When the Christian Life Seems Out of Reach

(All of the following is from Dallas Willard, The Great Omission)

Why?

If your neighbor is having trouble with his automobile, you might think he just got a lemon. And you might be right. But if you found out that he was supplementing his gasoline with a quart of water now and then, you would not blame the car or its maker for it running in fits and starts. You would say that the car was not built to work under the conditions imposed by the owner. And you would certainly advise him to put only the appropriate kind of fuel in the tank. After some restorative work, perhaps the car would then run fine.

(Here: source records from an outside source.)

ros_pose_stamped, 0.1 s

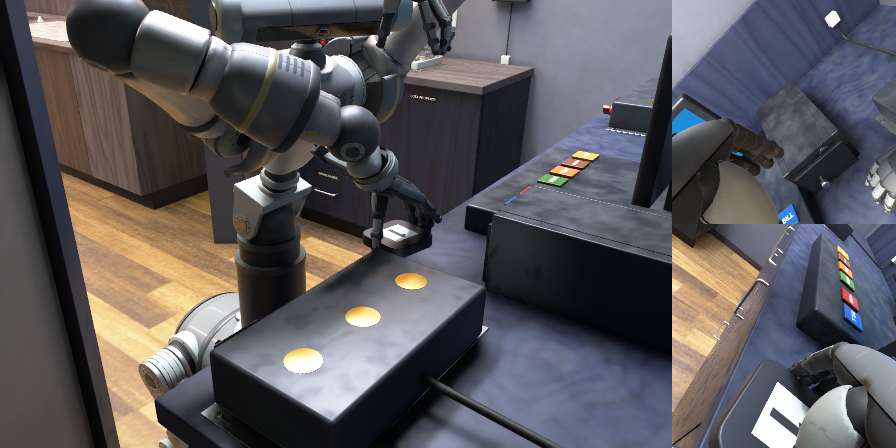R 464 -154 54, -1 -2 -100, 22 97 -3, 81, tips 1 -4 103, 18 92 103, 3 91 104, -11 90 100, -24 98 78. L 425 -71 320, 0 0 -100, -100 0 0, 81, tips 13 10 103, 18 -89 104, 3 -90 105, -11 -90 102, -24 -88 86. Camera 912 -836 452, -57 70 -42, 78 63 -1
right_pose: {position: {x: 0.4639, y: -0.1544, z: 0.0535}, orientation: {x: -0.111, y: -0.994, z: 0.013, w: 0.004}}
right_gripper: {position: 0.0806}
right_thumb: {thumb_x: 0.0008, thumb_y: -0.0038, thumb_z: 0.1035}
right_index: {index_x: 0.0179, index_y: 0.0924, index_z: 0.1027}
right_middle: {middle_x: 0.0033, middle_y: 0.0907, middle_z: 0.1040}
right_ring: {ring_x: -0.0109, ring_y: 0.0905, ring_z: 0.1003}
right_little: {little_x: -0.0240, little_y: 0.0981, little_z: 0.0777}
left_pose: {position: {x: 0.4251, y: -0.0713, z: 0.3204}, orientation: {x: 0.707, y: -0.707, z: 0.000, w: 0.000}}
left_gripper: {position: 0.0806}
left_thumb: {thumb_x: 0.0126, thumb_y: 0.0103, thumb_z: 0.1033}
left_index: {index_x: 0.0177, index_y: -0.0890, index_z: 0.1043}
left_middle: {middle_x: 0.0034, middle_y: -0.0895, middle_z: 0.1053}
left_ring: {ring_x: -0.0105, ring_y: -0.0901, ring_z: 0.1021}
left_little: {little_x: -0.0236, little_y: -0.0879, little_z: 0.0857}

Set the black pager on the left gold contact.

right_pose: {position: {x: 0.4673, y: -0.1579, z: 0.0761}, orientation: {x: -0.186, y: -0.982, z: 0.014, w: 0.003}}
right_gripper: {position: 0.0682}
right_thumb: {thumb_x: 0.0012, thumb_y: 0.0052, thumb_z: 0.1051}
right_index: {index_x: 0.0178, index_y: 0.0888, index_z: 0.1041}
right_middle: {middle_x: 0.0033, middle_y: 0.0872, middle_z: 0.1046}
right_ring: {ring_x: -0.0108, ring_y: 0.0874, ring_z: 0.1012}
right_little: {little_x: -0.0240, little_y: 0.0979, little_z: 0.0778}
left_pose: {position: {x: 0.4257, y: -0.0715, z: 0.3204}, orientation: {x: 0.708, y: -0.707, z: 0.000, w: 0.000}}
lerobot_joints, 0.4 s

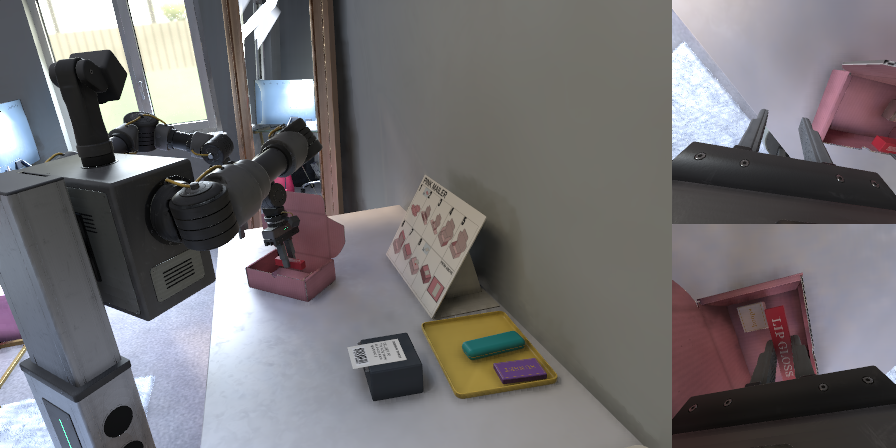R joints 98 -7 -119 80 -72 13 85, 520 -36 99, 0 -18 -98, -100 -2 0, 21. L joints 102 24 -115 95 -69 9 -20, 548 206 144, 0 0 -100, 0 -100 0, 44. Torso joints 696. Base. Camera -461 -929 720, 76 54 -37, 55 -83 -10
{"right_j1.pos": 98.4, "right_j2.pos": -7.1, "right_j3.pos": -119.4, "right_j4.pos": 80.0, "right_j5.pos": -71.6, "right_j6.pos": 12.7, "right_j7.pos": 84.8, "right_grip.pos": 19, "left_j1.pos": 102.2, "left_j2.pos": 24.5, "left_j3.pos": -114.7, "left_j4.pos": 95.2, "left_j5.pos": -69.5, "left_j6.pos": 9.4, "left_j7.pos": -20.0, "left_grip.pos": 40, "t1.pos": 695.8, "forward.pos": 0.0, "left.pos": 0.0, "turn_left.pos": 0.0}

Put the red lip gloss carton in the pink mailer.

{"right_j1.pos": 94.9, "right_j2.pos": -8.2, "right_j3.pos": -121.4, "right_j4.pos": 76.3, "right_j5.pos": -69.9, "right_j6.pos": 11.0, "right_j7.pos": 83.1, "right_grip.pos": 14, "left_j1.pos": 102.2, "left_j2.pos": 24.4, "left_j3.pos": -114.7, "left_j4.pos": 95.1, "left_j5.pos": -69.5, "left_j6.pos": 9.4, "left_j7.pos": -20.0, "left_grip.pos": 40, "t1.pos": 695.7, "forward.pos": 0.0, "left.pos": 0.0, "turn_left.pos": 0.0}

We must approach current disappointments about the walk with Christ in a similar way. It too is not meant to run on just anything you may give it. If it doesn’t work at all, or only in fits and starts, that is because we do not give ourselves to it in a way that allows our lives to be taken over by it. Perhaps we have never been told what to do. We are misinformed about “our part” in eternal living. Or we have just learned the “faith and practice” of some group we have fallen in with, not that of Jesus himself. Or maybe we have heard something that is right-on with Jesus himself, but misunderstood it (a dilemma that tends to produce good Pharisees or “legalists,” which is really a hard life.) Or perhaps we thought the “Way we have heard of seemed too costly and we have tried to economize (supplying a quart of moralistic or religious “water” now and then).